Acusado de ser o dono oculto de um apartamento triplex no Guarujá que teria recebido de uma empreiteira em troca de favores, o ex-presidente Luiz Inácio Lula da Silva vai a julgamento, em segunda instância, nesta terça-feira 24. É grande a expectativa em torno da decisão, pois ela terá impacto direto na eleição presidencial de 2018 e grande repercussão na cultura política de um país que parece, enfim, disposto a dar um basta à tolerância com que tem encarado a corrupção da vida pública.
O impacto sobre a eleição não será pequeno. Se Lula for condenado, enquadrado na lei da ficha limpa e não puder disputar, provavelmente haverá mais candidatos ao pleito. Com o ex-presidente no páreo, possivelmente apenas uma vaga estará em disputa para o segundo turno, pois Lula lidera todas as pesquisas de intenção de votos, sempre com algo em torno dos 30% das declarações, o bastante para remetê-lo à segunda rodada. Sem ele, as duas vagas estão em aberto.
Nem o PT supõe que Lula possa sair absolvido do julgamento em Porto Alegre, a sede do TRF-4. Mesmo que isso aconteça, a novela ainda vai longe, porque Lula responde a outros cinco processos na Justiça Federal, alguns dos quais devem ser resolvidos de agora até a campanha.
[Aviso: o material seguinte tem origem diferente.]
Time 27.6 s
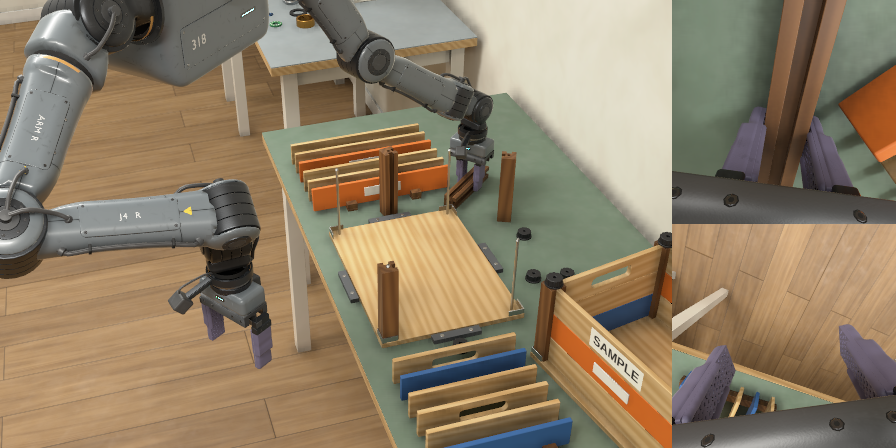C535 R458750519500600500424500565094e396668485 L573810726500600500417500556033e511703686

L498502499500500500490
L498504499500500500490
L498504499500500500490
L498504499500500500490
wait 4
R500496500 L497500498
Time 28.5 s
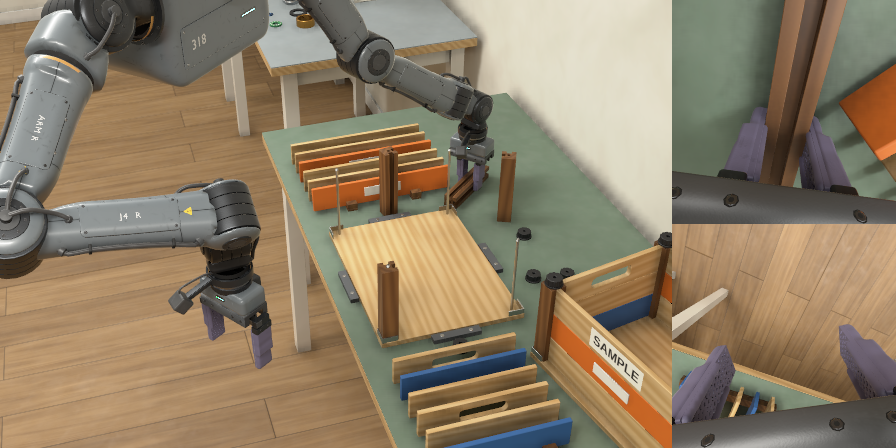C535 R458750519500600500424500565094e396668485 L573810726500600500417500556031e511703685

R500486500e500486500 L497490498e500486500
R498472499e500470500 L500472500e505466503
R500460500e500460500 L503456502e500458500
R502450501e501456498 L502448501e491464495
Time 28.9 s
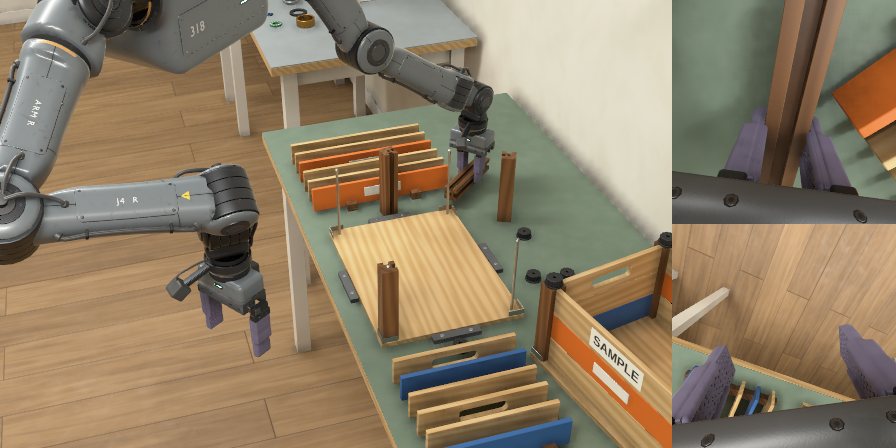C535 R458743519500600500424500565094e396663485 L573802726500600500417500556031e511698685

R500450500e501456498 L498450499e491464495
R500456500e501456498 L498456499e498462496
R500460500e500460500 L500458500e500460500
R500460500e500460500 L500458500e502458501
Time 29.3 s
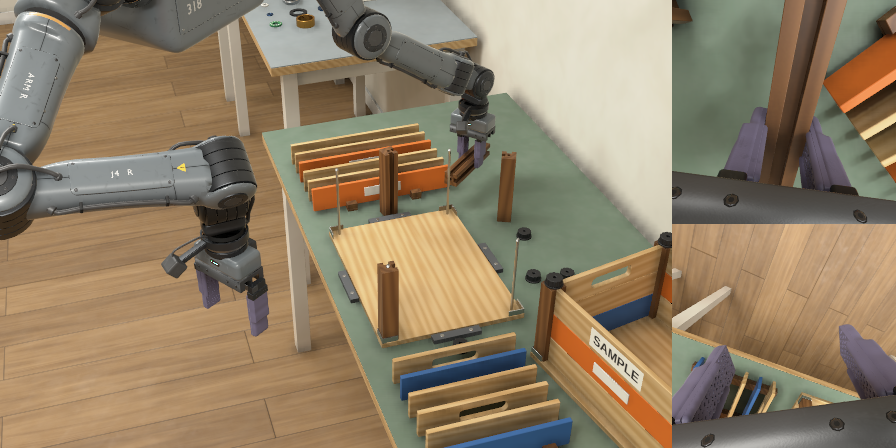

Mesmo condenado, no entanto, a lei faculta a Lula tantos recursos que não será surpresa se ele disputar os dois turnos da eleição de outubro e, se for eleito, assumir sub-judice, como atualmente ocorre com mais de uma centena de prefeitos eleitos na disputa municipal de 2016.
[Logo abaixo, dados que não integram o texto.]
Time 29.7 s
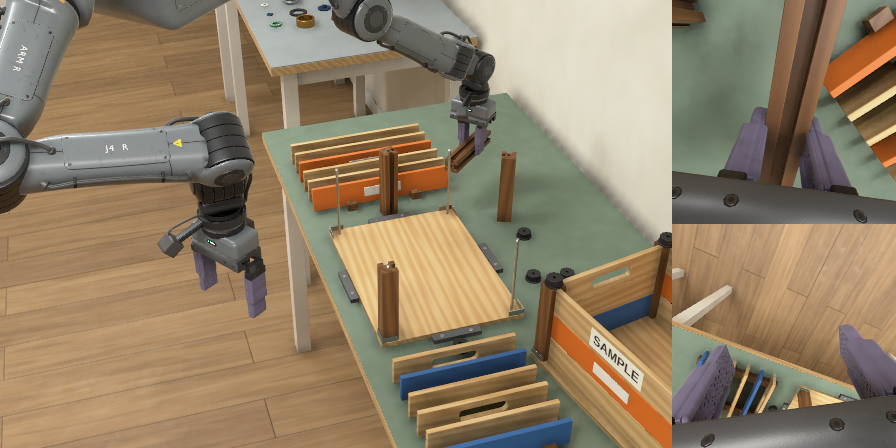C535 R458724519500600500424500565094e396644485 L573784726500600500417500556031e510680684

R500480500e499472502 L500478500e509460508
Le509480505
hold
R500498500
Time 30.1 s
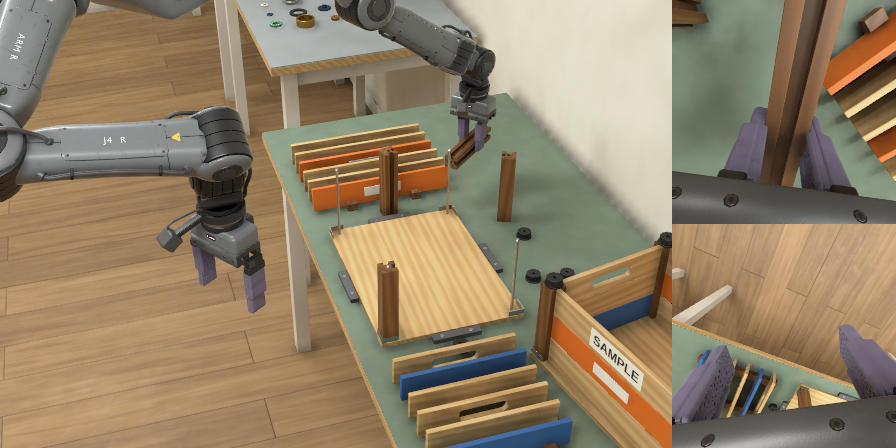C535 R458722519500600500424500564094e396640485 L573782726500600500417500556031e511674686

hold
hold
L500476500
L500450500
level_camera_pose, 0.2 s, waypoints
O mais provável, a esta altura, é que tenhamos um Lula capenga até o julgamento do registro da sua candidatura, o que sem dúvida não será bom para o ambiente político e econômico. Mas não há nada a fazer. É a lei. Deve ser cumprida, o que serve também para a hipótese de a Justiça Eleitoral permitir que o ex-presidente dispute amparado por uma liminar. Mas a recíproca é mais que verdadeira: não há o que discutir da sentença a ser pronunciada em Porto Alegre, depois de amanhã, ou mais adiante, pelo Tribunal Superior Eleitoral (TSE).
Seja a condenação em segunda instância, seja a impugnação de sua candidatura, se elas vierem a ocorrer, são decisões judiciais a serem cumpridas, sem discussão. Lula não é intocável e está sujeito às regras como qualquer brasileiro. O ex-presidente tem direito a espernear, gritar aos quatro ventos que é vítima de uma perseguição judicial, pois, afinal, o Brasil é uma democracia conquistada a duras penas, e ele tem direito à livre expressão. Mas, condenado, deve cumprir a sentença como qualquer outro investigado no âmbito das investigações desencadeadas a partir da Operação Lava-Jato.
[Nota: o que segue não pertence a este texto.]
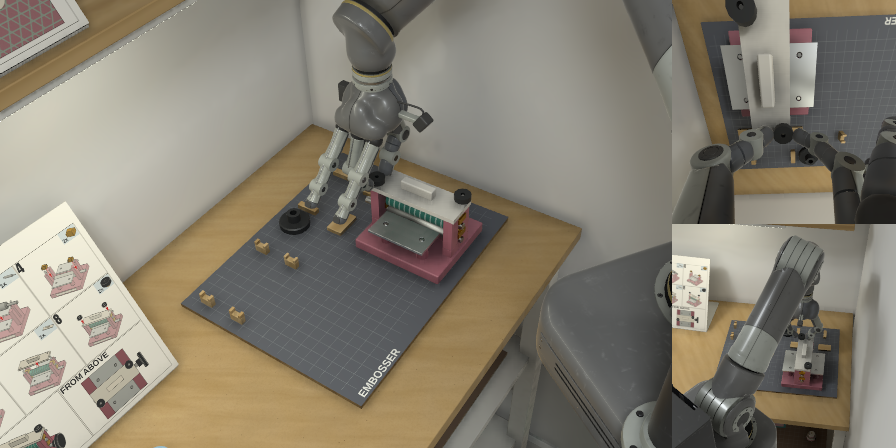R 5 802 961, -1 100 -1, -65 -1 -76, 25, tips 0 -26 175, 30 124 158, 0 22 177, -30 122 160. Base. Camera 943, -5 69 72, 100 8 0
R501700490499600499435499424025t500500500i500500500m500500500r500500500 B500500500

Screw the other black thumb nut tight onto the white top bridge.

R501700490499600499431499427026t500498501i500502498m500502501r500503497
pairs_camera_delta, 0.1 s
Os desafios que Lula e o PT têm lançado à Justiça são preocupantes e beiram o limite do intolerável quando uma senadora da República declara, em alto e bom som, que para prender Lula, " vai ter que prender muita gente, mas, mais do que isso, vai ter que matar gente". A senadora Gleisi Hoffmann (PT-PR), autora de tamanho disparate, foi ministra da Casa Civil da Presidência da República, no governo Dilma Rousseff, e agora é presidente nacional do PT. Mais que ninguém Gleisi deveria respeito à Justiça, que é a base na qual se assentam os pilares da democracia.
A devassa da Lava-Jato e de outras operações congêneres já levou para a cadeia nomes considerados intocáveis da sociedade brasileira, como os executivos das maiores empreiteiras do país. Desde o mensalão, os políticos também aprenderam que podem ser responsabilizados por seus maus hábitos, como aconteceu, para citar alguns exemplos, com Roberto Jefferson, José Dirceu e Pedro Corrêa, que presidiram, respectivamente, o PTB, o PT e o PP. Se não aboliu o "rouba, mas faz" dos seus costumes políticos, a sociedade brasileira está ao menos bem encaminhada.
Neste cenário, merece o repúdio de todos os verdadeiros democratas a cruzada do PT contra a Justiça. Não engana a ninguém o fato de que o PT e Lula tentam se vitimizar para reduzir os danos eleitorais do partido e daquele que é sem dúvida o maior líder popular desde a redemocratização. Cabe a Lula e ao PT aceitar a decisão da Justiça, assim como cabe a seus adversários, na hipótese de o ex-presidente ser absolvido ou considerado apto para disputar a eleição.